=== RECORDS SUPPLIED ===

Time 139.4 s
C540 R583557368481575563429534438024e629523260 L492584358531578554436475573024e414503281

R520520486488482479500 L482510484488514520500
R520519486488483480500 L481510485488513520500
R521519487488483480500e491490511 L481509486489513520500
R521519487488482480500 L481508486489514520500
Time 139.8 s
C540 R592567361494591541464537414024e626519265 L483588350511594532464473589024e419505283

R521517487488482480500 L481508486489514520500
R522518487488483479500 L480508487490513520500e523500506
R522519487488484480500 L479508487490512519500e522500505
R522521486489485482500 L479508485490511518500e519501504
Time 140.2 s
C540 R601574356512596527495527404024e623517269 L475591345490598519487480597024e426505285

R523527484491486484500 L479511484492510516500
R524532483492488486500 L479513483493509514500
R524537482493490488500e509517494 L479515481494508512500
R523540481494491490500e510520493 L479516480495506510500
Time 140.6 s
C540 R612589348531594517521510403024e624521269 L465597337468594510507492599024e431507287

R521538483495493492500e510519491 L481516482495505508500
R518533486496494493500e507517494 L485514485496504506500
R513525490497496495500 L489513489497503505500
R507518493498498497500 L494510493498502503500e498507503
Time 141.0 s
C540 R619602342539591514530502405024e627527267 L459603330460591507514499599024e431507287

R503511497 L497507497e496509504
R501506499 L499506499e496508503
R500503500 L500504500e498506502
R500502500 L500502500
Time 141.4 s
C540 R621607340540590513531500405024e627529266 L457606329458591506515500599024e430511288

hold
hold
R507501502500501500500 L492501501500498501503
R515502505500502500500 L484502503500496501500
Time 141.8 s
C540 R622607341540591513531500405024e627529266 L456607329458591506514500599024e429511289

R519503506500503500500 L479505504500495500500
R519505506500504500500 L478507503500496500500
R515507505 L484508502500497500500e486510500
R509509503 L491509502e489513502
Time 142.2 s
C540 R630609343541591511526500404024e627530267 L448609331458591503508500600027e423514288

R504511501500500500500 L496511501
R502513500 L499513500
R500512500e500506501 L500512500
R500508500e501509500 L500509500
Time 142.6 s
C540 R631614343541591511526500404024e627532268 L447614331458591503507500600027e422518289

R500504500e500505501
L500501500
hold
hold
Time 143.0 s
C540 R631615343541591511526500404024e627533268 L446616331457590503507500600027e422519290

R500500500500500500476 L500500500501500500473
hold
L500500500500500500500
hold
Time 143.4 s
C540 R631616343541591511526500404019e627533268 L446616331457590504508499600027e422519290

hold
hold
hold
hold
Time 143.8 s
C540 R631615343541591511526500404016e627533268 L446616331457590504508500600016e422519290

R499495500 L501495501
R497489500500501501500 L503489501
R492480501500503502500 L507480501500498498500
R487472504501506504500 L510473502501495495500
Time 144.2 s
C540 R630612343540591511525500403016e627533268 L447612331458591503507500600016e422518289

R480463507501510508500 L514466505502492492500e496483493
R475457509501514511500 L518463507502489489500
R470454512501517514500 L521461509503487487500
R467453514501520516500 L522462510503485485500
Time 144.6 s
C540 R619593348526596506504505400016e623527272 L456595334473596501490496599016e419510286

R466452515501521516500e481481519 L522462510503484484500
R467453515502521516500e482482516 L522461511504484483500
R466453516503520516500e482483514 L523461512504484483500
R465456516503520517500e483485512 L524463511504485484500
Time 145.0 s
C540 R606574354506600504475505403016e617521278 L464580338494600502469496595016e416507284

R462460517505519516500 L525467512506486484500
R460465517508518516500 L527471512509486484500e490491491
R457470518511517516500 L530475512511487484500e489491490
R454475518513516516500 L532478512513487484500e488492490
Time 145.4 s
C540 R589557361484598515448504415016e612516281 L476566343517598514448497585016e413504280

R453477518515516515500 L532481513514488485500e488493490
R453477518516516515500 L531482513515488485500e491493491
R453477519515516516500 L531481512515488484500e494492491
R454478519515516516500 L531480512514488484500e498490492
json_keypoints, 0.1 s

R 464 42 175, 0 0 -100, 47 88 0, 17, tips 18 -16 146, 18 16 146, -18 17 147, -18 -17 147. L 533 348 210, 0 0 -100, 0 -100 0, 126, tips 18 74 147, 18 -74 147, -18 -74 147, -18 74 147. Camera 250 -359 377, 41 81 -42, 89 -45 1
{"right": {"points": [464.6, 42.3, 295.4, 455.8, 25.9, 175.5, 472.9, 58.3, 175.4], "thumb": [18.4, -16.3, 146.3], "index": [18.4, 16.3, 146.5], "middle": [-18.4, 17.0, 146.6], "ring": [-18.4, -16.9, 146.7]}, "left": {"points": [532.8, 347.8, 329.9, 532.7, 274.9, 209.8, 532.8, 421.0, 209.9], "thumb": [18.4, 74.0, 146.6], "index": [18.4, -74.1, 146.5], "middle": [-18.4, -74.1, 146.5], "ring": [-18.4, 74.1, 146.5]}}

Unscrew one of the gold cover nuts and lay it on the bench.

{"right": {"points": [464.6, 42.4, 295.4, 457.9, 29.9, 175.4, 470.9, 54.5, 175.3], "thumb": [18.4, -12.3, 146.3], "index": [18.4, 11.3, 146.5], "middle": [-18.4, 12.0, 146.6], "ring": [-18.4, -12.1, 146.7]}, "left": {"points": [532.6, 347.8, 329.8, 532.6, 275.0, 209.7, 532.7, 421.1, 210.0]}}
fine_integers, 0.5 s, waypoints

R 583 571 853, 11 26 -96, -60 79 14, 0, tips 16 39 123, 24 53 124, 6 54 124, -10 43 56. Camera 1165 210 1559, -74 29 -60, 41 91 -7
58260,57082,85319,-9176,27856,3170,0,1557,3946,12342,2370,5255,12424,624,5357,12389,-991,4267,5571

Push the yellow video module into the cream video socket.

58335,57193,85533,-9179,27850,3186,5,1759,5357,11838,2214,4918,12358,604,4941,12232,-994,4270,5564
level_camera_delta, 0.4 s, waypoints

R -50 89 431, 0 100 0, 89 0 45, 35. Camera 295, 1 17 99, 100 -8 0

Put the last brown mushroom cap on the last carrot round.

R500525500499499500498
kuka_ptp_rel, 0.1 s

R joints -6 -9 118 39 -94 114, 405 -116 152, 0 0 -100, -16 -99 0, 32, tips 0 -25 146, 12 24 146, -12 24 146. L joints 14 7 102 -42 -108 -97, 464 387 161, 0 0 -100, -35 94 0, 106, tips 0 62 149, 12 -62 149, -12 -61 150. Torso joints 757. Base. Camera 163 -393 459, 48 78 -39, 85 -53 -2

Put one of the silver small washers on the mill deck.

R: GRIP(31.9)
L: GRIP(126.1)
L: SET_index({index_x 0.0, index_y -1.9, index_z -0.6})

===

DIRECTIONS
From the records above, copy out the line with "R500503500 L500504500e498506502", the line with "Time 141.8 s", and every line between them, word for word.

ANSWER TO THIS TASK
R500503500 L500504500e498506502
R500502500 L500502500
Time 141.4 s
C540 R621607340540590513531500405024e627529266 L457606329458591506515500599024e430511288

hold
hold
R507501502500501500500 L492501501500498501503
R515502505500502500500 L484502503500496501500
Time 141.8 s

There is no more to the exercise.